Recently, I drove from my father’s birthplace in Biddeford, Maine, to my mother’s birthplace in Petersburg, Virginia. Two different towns. Two different states. Two different regions. And yet, oddly, just different ends of the same sad street.
Most Americans now live at the same address: “We live where there used to be a factory. And when it shut down, what shot up was joblessness, hopelessness, meth, opioids, homicide and suicide.”
That is not just the story of one town. It is the story of a wounded nation.
Factories were never just factories. They gave whole towns their rhythm. They filled lunch pails and church pews. They paid the mortgage. They kept the corner store open. They let a mother or father look a child in the eye and say, “You can make it here.”
Then the factory closed. The people did not disappear.
They stayed. They stayed by the same schools, the same porches, the same churches, the same graves of the people who raised them. They stayed and watched storefronts empty, tax bases shrink and hope grow thin. Families are burying their too-young dead again and again. Meanwhile, the pundits who get rich dividing the nation keep working overtime.
The suffering caused by deindustrialization does not stop at racial lines, state lines or the old border between North and South. It reaches across most of the lines that people on television and social media work so hard to inflame. This one stokes racial resentment. That one blames immigrants. Another turns rural against urban, white against Black, native-born against newcomer. And most Americans suffer for it.
Divide and conquer has always been the surest way to blunt the ability of working families to rise together. It keeps our votes divided and canceling one another out.

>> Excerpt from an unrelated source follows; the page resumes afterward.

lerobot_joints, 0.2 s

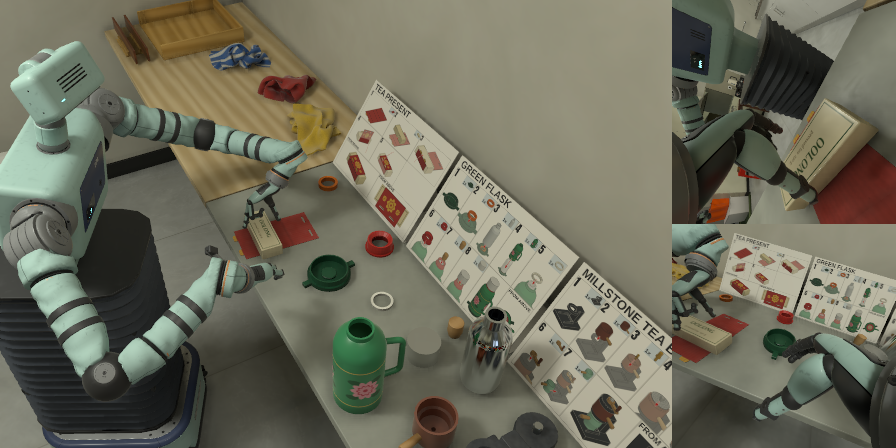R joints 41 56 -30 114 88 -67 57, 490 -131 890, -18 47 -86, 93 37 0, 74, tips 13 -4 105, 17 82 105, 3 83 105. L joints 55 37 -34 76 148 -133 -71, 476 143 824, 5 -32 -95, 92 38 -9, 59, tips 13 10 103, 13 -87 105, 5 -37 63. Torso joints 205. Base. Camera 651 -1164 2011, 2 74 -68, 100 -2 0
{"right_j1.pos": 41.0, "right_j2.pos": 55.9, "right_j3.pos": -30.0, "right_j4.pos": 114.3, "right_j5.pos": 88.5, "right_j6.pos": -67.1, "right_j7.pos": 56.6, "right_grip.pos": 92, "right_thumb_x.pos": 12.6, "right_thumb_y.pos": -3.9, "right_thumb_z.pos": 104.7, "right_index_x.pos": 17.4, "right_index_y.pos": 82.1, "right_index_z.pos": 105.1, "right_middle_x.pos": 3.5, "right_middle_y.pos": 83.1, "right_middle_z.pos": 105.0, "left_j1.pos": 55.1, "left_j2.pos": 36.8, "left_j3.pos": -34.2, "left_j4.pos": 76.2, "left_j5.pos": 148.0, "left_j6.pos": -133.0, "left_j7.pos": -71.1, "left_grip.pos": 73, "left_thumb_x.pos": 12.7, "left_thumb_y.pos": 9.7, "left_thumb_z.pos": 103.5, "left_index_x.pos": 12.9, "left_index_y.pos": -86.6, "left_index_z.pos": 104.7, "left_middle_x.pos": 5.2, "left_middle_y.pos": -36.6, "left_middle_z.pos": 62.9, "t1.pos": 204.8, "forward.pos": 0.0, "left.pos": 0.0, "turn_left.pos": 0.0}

Since NAFTA took effect in 1994, the United States has lost well over 65,000 manufacturing plants and factories. NAFTA was not the only reason. Automation mattered. China mattered. Corporate consolidation mattered. But NAFTA still stands as a warning bell in our history. It reminds us what happens when we confuse what is good for corporate profits with what is good for the country.
Communities lose. The nation suffers.
Most Americans now live at the same address. They live in the places the economy left behind. They live where the factory closed, the jobs vanished and the pain stayed.
But there is a road to a better day.
We became a great nation because we planned. We looked ahead. We decided what we needed to build, what we needed to make, what kind of work would support families and what kind of country we wanted to become. Then we trained our people, built our strength and did the work.
We need that spirit again.
We need an industrial plan county by county, state by state and for the nation as a whole. We need to know what jobs will be needed 10 and 20 years from now, where they should be and how we will prepare our people to do them. Our schools are still too often preparing young people for an economy that is already gone. They need to do a better job preparing them for the jobs of the future. And as artificial intelligence starts doing more of the work people once thought would always need a person, we need to be ready to rethink the future for every worker and every community.
A nation is not a stock chart. A nation is not a quarterly report.
A nation is built on belief — belief in each other and belief in our future. And in America, we believe that if life has knocked you down, you deserve a chance to rise again.
Most Americans now live at the same address: “We live where there used to be a factory. And when it shut down, what shot up was joblessness, hopelessness, meth, opioids, homicide and suicide.”
The question is whether we will keep accepting that as normal. Or whether we will choose to love this country, our children and each other enough to make sure we all rise again.
Ben Jealous is a professor of practice at the University of Pennsylvania, a nationally syndicated columnist, and the former president of the NAACP.